Much of stratigraphic interpretation depends on a simple idea:
Usually, geologists are faced with only the stratigraphic picture, and are challenged with reconstructing the geographic picture.
One interpretation strategy might be to look at which rocks tend to occur together in the stratigraphy. The idea is that rock types tend to be associated with geographic environments — maybe fine sand on the shoreface, coarse sand on the beach; massive silt in the tidal channel, rhythmically laminated mud in the mud-flats. Since if two rocks tend to occur together, their environments were probably adjacent, we can start to understand associations between the rock types, and thus piece together the geographic picture.

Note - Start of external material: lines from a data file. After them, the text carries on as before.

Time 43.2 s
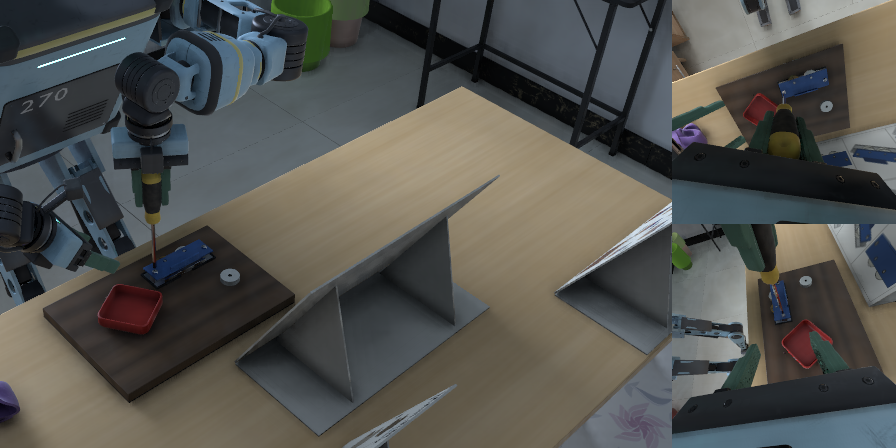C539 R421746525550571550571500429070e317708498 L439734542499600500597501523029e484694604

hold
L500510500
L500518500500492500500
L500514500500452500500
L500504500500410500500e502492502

So which rock types tend to occur together, and which juxtapositions are spurious — perhaps the result of allocyclic mechanisms like changes in relative sea-level, or sediment supply? To get at this question, some stratigraphers turn to Markov chain analysis.
What is a Markov chain?
Markov chains are sequences of events, or states, resulting from a Markov process. Here’s how Wikipedia describes a Markov process:
So if we believe that a stratigraphic sequence (I’m using ‘sequence’ here in the most general sense) can be modeled by a process like this — i.e. that its next state depends substantially on its present state — then perhaps we can model it as a Markov chain.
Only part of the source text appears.